Analysis of Correlation Factors on The Effectiveness of Design Thinking Mindset Reflection

Noraini Saro, Nur ‘Izzatty Muhiddin*, Nur Sa’adah Syaiful Anwar, Noorhuda Abdul Karim, Nur Adlina Badrul Hisham

Faculty Education & Humanities, UNITAR, International University

*Corresponding Author

DOI: https://dx.doi.org/10.47772/IJRISS.2024.803421S

Received: 05 November 2024; Accepted: 09 November 2024; Published: 18 December 2024

ABSTRACT

This study examines the efficacy of the Design Thinking mindset in improving student engagement, critical thinking, and collaborative abilities in higher education environments. Utilizing a quantitative research methodology, data were gathered via surveys administered to 342 students from diverse academic programs. The survey analysed fundamental Design Thinking components learning orientation, problem reframing, experimentation, and empathy and their influence on student engagement and team dynamics. Results revealed significant correlations between these Design Thinking components and favourable student outcomes, emphasizing that students who actively participate in Design Thinking exhibit enhanced adaptability, resilience, and a growth-oriented mindset. This study advocates for the incorporation of Design Thinking in higher education to cultivate critical cognitive and socio-emotional competencies that are esteemed in the contemporary labour market. The findings offer significant insights into the function of Design Thinking in equipping students for intricate, collaborative professional settings and highlight the necessity for innovative teaching strategies that surpass conventional academic limits.

Keywords: Design Thinking, student engagement, higher education, collaborative skills, critical thinking, growth mindset, problem reframing, experimentation, empathy, cognitive skills, socio-emotional learning full paper, template, author, guidelines

INTRODUCTION

In recent years, the Design Thinking paradigm has surfaced as a potent educational instrument, prompting students to tackle problem-solving with creativity, empathy, and resilience. Initially a methodology for innovation in business and product design, Design Thinking has been progressively embraced in academic environments to cultivate critical skills vital for success in the contemporary workforce (Brown & Katz, 2022). This methodology underscores an iterative process that includes problem reframing, experimentation, and reflection, thereby facilitating a more significant and active learning experience for students (Scheer, Noweski, & Meinel, 2023). In response to criticisms of traditional lecture-based methods for their lack of interactivity, educators are investigating innovative strategies such as Design Thinking to enhance students’ cognitive and socio-emotional skills (Dweck, 2019).

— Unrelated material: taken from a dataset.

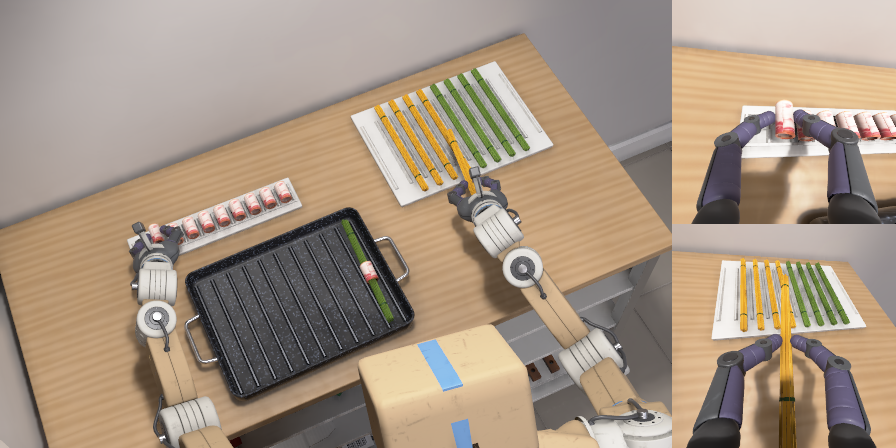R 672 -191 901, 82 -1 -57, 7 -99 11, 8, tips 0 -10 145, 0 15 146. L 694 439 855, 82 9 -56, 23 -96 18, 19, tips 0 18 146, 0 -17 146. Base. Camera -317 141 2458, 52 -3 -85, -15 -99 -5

A primary advantage of Design Thinking in education is its ability to cultivate a growth-oriented mindset in students, fostering adaptability and resilience in problem-solving. Dweck (2019) asserts that students with a growth mindset are more adept at perceiving challenges as opportunities for learning and enhancement, a viewpoint that resonates with the iterative essence of Design Thinking. Micheli et al. (2021) contend that by reframing problems and investigating various solutions, students can enhance their critical thinking and collaborative abilities, which are essential in contemporary interconnected work environments. The focus on empathy in Design Thinking allows students to comprehend various perspectives, promoting inclusivity and social responsibility (Razzouk & Shute, 2022).

Studies indicate that the Design Thinking mindset can markedly enhance student engagement, collaboration, and reflective cognition (Chou et al., 2022). Verhulst and Bakker (2021) discovered that students participating in hands-on, experiential learning via Design Thinking exhibit increased motivation and a more profound connection with their peers. This pedagogical method not only improves academic performance but also equips students to navigate real-world challenges with ingenuity and fortitude (Liedtka, 2021). Considering these potential advantages, it is imperative to examine the efficacy of the Design Thinking mindset in higher education, especially in cultivating critical and socio-emotional skills that are esteemed by employers.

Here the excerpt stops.